After the radical Islamist militias overthrew the regime led by former Syrian president Bashar Al-Assad on 8 December, Ahmed Al-Sharaa, commander of the main militia faction Hayat Tahrir Al-Sham (HTS), became the de facto ruler in Damascus.
Western and Arab diplomatic delegations flew to Damascus to greet him, hear his plans, and receive anticipated reassurances. Al-Sharaa’s position at the head of Syria’s Interim Government has now been made official, as on 29 January the militia faction leaders appointed him the country’s president, signalling the beginning of the transitional phase.
Al-Sharaa then delivered his first speech to the Syrian people. His long reluctance to address them directly, while granting lengthy interviews to Western media outlets, had been a main source of criticism and had fed suspicions of his intentions.
Many had anticipated that the speech would be given on 29 January during a victory celebration attended by the commanders of the militias that toppled Al-Assad. Instead, the event was not broadcast live, and news was only relayed afterwards in edited footage showing excerpts of speeches made by each commander who took to the podium.
A spokesman then read out the “Declaration of the Victory of the Syrian Revolution,” which included the decision to appoint Al-Sharaa president for the transitional phase and authorising him to form a Legislative Council that would serve until a permanent constitution is adopted.

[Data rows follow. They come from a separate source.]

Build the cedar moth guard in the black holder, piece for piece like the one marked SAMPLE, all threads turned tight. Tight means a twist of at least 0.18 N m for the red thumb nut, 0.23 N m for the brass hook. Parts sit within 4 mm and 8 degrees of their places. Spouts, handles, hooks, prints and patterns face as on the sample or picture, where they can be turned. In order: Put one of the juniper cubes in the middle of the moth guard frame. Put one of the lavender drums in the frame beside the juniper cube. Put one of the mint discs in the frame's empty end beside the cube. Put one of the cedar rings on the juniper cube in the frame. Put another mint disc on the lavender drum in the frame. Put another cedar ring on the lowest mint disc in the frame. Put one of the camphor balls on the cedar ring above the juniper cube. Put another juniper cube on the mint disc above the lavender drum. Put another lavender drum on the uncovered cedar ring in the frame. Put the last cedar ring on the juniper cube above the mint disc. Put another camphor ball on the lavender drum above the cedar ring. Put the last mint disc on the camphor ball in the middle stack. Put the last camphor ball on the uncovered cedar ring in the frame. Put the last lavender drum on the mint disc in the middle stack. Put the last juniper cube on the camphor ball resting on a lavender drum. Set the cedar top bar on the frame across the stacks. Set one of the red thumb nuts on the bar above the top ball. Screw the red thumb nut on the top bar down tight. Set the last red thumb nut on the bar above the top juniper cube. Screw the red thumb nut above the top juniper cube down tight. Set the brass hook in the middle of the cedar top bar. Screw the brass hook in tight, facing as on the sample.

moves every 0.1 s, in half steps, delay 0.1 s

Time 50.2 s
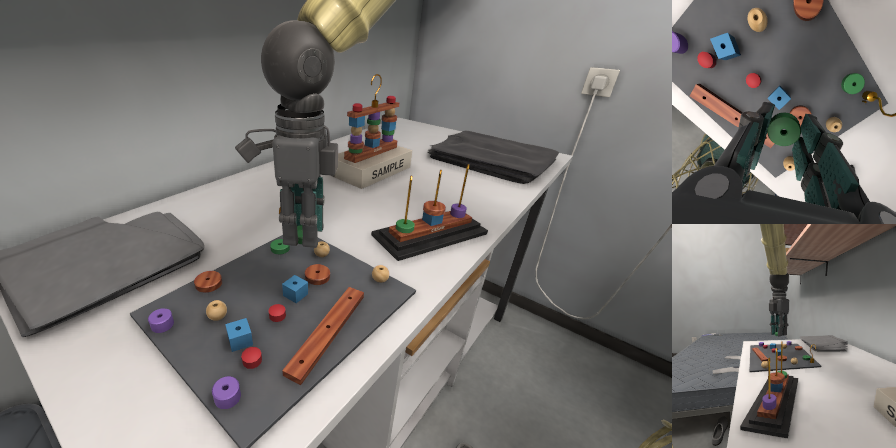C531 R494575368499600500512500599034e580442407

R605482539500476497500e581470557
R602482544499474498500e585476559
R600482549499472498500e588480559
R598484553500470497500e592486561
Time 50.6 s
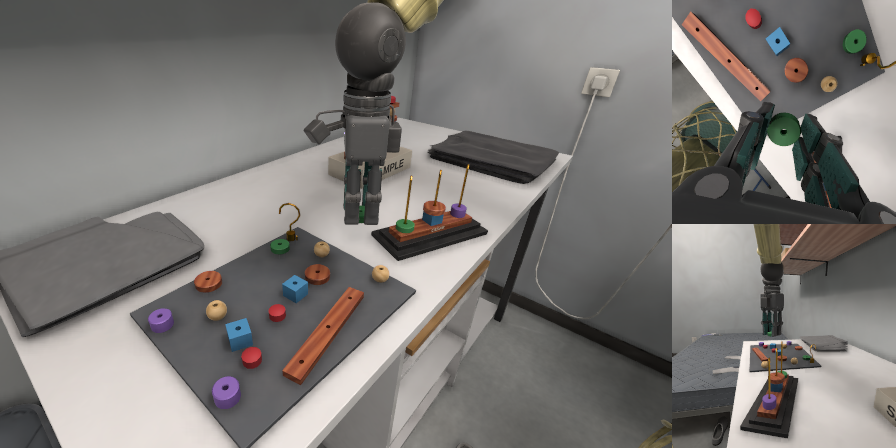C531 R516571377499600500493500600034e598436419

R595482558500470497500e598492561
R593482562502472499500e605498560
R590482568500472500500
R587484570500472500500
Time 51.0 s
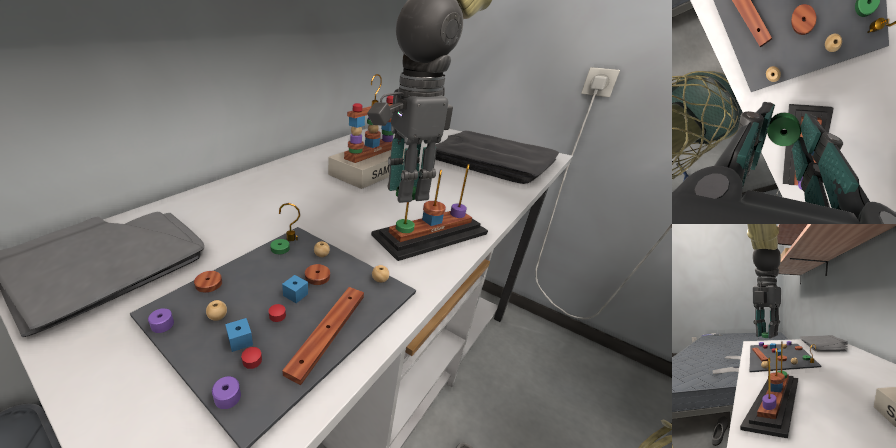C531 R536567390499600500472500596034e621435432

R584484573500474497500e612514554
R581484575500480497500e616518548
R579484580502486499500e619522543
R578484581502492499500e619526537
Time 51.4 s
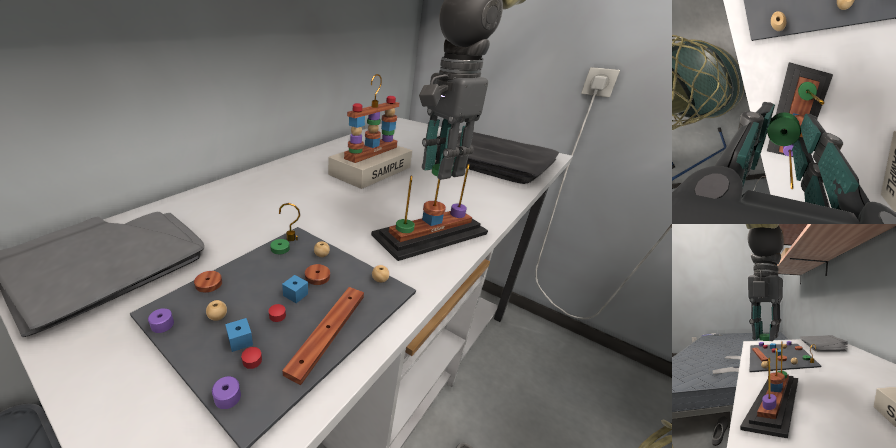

The declaration also reiterated previous measures, such as the dissolution of the Baath Party and allied parties and of the parliament elected under Al-Assad last year. In addition to dissolving the Syrian Army and security apparatuses affiliated with the Al-Assad regime, the declaration formally dissolved all the anti-regime militia factions and rebel groups, saying that they would be merged into new national military and security bodies.
The closed and exclusive celebratory function, the junta-like elevation of victorious comrades, and the brief press release about the ceremonies came as a disappointment to many Syrian activists and politicians. In addition to being excluded at this crucial stage, many fear that exclusion could become the dominant feature of the transitional process.
Others, however, dismissed such concerns. The HTS leader’s designation as president was a foregone conclusion, they said, and the hasty announcement was needed to fill an official void. It enabled Al-Sharaa to meet the Emir of Qatar the following day and then fly off to meet the Saudi crown prince in Riyadh and then head off to Turkey on Tuesday to meet the Turkish President Recep Tayyip Erdogan. During the closed event on 29 January, Al-Sharaa spoke of the priorities of the transitional phase: the need to fill the power vacuum at home, to preserve the civil peace, and to rebuild the Syrian economy. The next day, 30 January, he delivered his long-awaited speech to the Syrian people, addressing it to men and women, displaced persons, refugees in camps, the wounded and injured, the families of martyrs and missing persons, and all revolutionaries and activists.
It was an unexpectedly short speech – barely five minutes – yet it was packed with emotive messages, condemning the crimes of the Al-Assad regime, praising the sacrifices of the people and the revolutionaries who had defied and overcame the regime, and promising a brighter future for Syria.
Al-Sharaa said he had consulted legal experts, whose identities he did not disclose, to ensure that decisions taken during the transitional phase would conform to legal norms. While president during this critical stage in Syria’s history, he said, he would act not as the ruler but as a servant of the Syrian people.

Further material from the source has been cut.